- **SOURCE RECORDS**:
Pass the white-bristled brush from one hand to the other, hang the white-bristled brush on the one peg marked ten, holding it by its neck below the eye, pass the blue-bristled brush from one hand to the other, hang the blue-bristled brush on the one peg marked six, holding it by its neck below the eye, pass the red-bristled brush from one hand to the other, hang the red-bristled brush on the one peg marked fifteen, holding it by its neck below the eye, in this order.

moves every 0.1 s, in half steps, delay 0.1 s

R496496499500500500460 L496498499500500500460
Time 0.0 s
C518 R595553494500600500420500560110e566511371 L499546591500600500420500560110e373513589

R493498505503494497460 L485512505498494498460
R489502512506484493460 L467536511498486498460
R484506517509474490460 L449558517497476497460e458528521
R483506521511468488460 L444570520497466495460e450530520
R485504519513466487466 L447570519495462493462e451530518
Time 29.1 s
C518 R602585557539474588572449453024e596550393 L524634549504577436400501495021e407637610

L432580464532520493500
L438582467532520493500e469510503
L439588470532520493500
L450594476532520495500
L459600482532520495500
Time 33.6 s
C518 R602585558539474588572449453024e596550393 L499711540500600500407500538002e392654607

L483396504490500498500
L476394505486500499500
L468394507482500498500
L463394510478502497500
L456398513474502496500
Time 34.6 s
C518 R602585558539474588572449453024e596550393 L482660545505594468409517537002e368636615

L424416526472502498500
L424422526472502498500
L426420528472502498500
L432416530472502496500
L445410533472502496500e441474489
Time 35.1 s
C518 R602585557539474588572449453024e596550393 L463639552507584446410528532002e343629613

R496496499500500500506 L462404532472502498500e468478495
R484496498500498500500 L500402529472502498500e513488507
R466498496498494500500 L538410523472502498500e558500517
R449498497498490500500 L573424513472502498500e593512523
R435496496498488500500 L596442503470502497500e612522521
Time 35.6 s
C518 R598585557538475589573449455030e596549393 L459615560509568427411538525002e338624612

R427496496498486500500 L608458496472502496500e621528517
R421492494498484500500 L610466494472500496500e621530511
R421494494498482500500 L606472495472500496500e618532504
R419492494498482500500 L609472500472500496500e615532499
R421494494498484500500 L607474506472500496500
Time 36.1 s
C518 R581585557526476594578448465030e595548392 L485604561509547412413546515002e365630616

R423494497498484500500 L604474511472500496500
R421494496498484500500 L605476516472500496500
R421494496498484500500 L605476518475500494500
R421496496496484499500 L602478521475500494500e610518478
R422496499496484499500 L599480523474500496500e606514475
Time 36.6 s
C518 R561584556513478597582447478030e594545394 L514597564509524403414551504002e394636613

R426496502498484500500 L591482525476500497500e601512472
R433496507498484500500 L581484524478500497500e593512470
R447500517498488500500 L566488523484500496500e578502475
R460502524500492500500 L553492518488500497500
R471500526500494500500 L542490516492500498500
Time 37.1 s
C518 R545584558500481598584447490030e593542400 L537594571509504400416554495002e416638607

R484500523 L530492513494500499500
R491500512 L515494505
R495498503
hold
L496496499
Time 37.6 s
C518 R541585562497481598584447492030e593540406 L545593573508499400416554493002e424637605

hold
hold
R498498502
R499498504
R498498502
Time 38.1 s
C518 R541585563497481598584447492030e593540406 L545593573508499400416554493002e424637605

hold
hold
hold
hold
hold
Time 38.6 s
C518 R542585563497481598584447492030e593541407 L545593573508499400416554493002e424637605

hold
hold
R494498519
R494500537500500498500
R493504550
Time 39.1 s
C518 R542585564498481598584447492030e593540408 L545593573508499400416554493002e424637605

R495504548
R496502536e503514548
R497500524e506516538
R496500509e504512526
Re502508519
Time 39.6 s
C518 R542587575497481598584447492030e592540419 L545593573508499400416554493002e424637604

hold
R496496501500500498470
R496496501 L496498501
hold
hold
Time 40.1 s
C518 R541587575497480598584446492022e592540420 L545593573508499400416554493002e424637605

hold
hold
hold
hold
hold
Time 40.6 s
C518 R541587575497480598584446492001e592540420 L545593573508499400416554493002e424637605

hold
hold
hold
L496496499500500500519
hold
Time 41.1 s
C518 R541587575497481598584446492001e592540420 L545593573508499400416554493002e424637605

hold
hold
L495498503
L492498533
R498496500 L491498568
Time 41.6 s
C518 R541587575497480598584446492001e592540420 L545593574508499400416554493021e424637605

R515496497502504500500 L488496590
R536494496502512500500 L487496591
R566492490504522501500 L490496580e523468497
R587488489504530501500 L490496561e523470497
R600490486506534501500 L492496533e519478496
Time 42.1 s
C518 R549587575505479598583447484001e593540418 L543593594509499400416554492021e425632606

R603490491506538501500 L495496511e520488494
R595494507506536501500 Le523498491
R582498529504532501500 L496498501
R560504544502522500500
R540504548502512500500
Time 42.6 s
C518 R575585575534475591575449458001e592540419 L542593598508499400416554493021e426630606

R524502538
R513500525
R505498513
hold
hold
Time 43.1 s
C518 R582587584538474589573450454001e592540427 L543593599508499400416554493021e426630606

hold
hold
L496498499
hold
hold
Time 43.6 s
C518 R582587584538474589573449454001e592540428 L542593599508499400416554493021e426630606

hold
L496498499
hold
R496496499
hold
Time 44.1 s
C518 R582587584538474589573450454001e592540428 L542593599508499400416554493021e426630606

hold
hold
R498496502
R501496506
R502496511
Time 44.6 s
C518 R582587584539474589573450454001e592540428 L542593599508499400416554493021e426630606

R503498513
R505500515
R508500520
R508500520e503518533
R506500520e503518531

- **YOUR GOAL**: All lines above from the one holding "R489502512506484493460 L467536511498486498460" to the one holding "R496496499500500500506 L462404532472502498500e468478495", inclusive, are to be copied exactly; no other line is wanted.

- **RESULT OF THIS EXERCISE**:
R489502512506484493460 L467536511498486498460
R484506517509474490460 L449558517497476497460e458528521
R483506521511468488460 L444570520497466495460e450530520
R485504519513466487466 L447570519495462493462e451530518
Time 29.1 s
C518 R602585557539474588572449453024e596550393 L524634549504577436400501495021e407637610

L432580464532520493500
L438582467532520493500e469510503
L439588470532520493500
L450594476532520495500
L459600482532520495500
Time 33.6 s
C518 R602585558539474588572449453024e596550393 L499711540500600500407500538002e392654607

L483396504490500498500
L476394505486500499500
L468394507482500498500
L463394510478502497500
L456398513474502496500
Time 34.6 s
C518 R602585558539474588572449453024e596550393 L482660545505594468409517537002e368636615

L424416526472502498500
L424422526472502498500
L426420528472502498500
L432416530472502496500
L445410533472502496500e441474489
Time 35.1 s
C518 R602585557539474588572449453024e596550393 L463639552507584446410528532002e343629613

R496496499500500500506 L462404532472502498500e468478495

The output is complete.